A recent Kansas City Fed survey found that the oil price needed to drill large volumes of oil would average $84 a barrel, compared with $74 a barrel today.

JPMorgan predicts that U.S. oil prices will fall to $64 a barrel by the end of this year and shale activity will “crawl” in 2026.

“If prices are anemic, you can remove all the red tape you want,” said Hassan Eltorie, director of corporate and trading research at S&P Global Commodities Insights.

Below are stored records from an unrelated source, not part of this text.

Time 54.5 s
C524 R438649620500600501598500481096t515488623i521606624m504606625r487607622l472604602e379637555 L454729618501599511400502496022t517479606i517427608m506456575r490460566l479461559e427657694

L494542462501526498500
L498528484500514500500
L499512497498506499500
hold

Line chart of million barrels per day shows U.S. oil production growth expected to flatten in 2026

Chevron, the second-largest U.S. oil producer and a huge shale investor, plans to cut spending this year for the first time since the pandemic oil crash, budgeting $14.5 billion through 2025 to $15.5 billion, low That compares to $16.5 billion from $15.5 billion last year. ExxonMobil, by contrast, will raise its capital expenditures over the next few years.

Conocophillips expects to lower spending by $500 million compared with last year, and Occidental Petroleum and EOG Resources will keep activity levels about flat – decisions designed to please Wall Street.

“Shareholders of these energy stocks . . . if you do more [capital spending] They will scream bloody murder and sell your stock if they allow it.